Adverse maternal and fetal outcomes in the United States continue to climb, with one important outcome being preterm birth. We explore the effect of tree coverage within neighborhoods of Philadelphia and risk of pre-term birth. Preterm birth is defined as a baby being born before 37 weeks gestation. We created a Directed Acyclic Graph (DAG) for both individual and neighborhood factors important in our exposure (trees) and outcome (pre-term birth) processes. We focused on neighborhood-level analysis with data obtained from OpenTreeMap, OpenData Philly, and Penn Medicine’s Electronic Health Record. Trees were mapped per person per Census tract, which was then linked to Penn’s preterm birth data based on the proportion of preterm deliveries, and separately linked to public lead exposure data. We constructed a spatial regression model to explore the correlations using the R software language. Results showed that neighborhood-level risk factors that were significant in increasing the risk of pre-term birth were the proportion of the number of individuals per neighborhood identifying as Black (aOR=1.03, p-value<0.001), highest educational attainment of high school (aOR=1.06, p-value=0.001) and marginally significant were housing violations (aOR=0.99, p-value=0.09), and violent crime (aOR=1, p-value=0.09). While the number of trees was not significant in the adjusted model, we did find a correlation between lead(pb) exposure, the proportion of preterm birth and both the number of trees and number of trees per person. Future work should include tree species, assess the individual level contributors, and include neighborhood deprivation rather than individual neighborhood characteristic variables.

Keywords

maternal outcomes, fetal outcomes, preterm birth, trees, lead

Comments

Really interesting work!

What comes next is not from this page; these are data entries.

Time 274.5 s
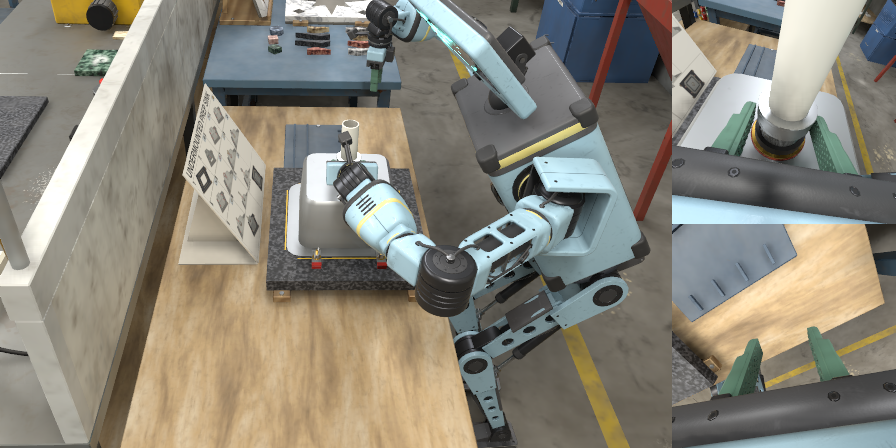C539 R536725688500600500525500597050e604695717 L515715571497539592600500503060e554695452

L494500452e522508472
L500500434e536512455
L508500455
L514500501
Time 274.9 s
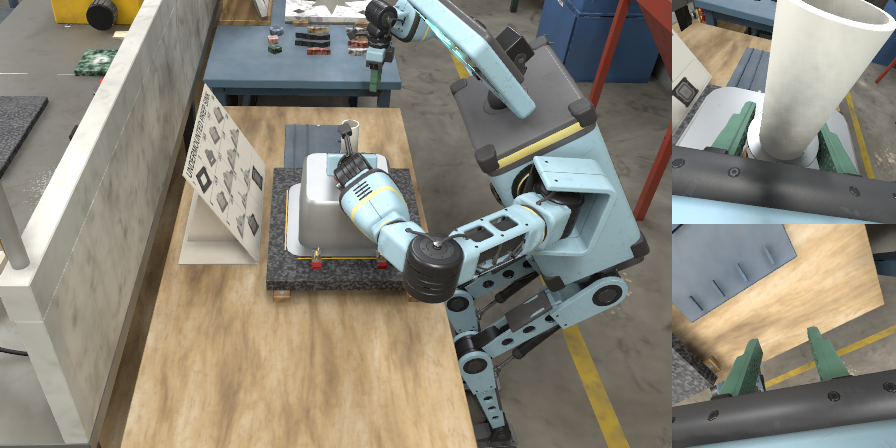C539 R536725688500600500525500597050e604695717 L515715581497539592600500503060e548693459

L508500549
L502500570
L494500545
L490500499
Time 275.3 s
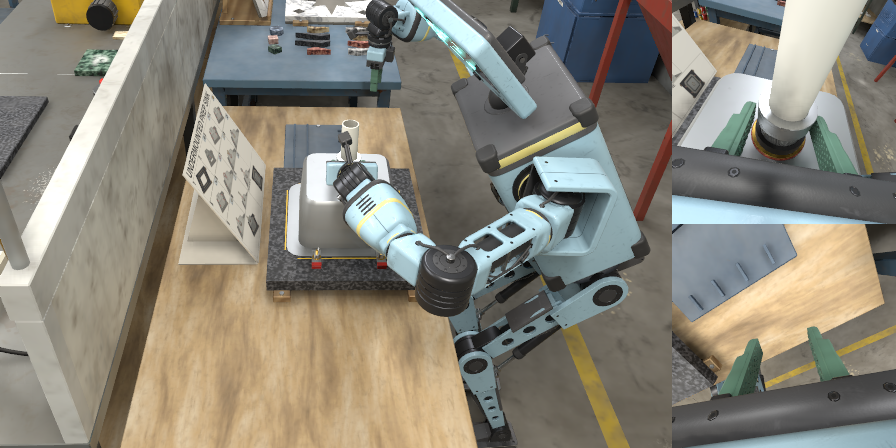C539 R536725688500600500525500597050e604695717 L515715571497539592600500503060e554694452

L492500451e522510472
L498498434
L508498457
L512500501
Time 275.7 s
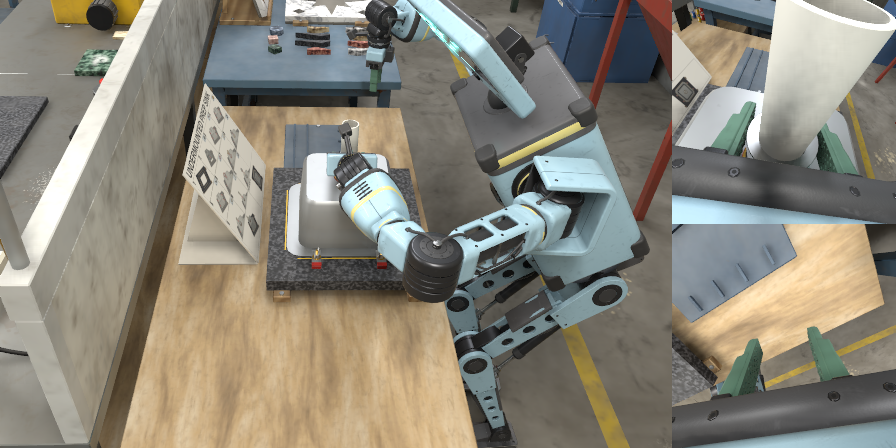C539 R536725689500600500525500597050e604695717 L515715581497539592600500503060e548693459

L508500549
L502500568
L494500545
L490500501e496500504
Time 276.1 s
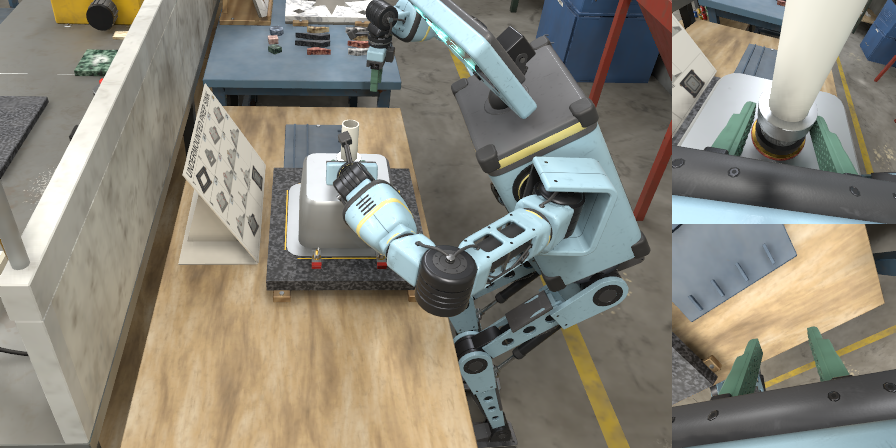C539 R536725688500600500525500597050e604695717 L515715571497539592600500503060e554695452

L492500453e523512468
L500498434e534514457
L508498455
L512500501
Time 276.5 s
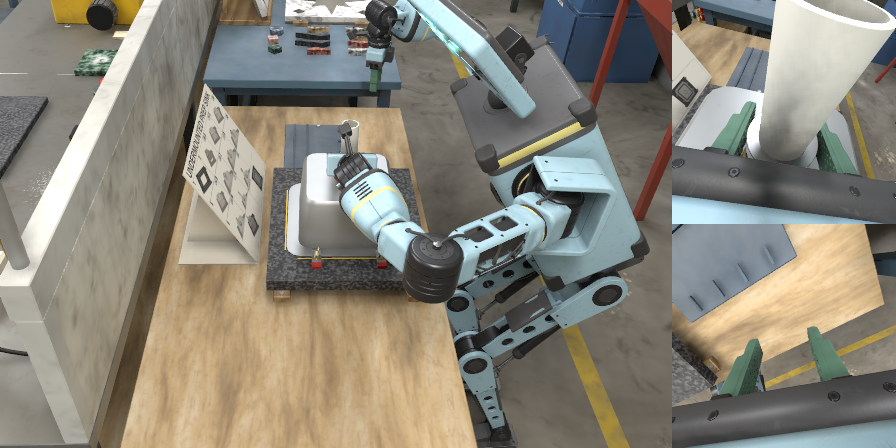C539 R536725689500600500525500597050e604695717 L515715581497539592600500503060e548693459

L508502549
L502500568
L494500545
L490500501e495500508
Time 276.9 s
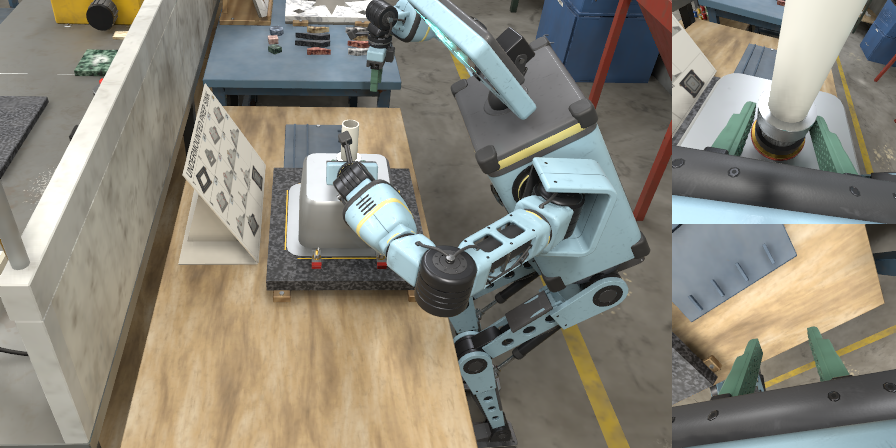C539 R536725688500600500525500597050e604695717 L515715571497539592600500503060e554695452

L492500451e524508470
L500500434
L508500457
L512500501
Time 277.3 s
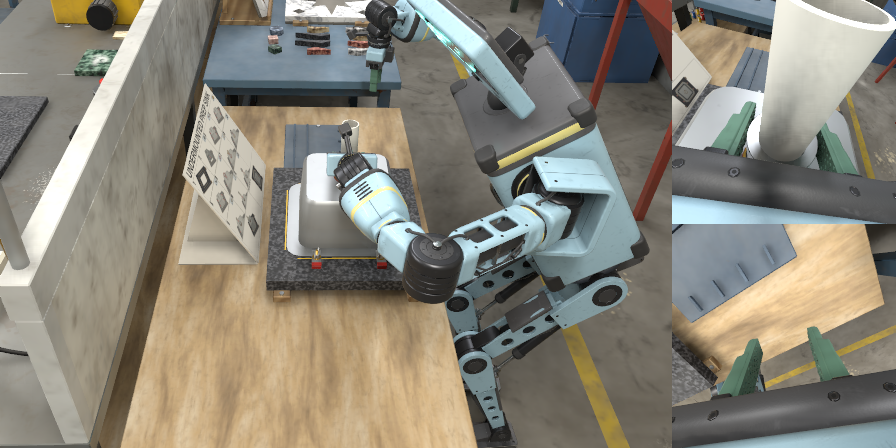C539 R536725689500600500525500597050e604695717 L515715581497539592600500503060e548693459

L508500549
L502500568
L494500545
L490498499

The trend towards a reduction in risk of preterm birth in areas with more trees makes me think of the study by Nguemeni Tiako et al. finding that greater residential tree canopy coverage reduced the stress perceived by pregnant people with a history of depression and anxiety: https://doi.org/10.1016/j.envres.2021.111620

Thanks so much for your comment! I actually used this article in the literature review phase...definitely an interesting finding!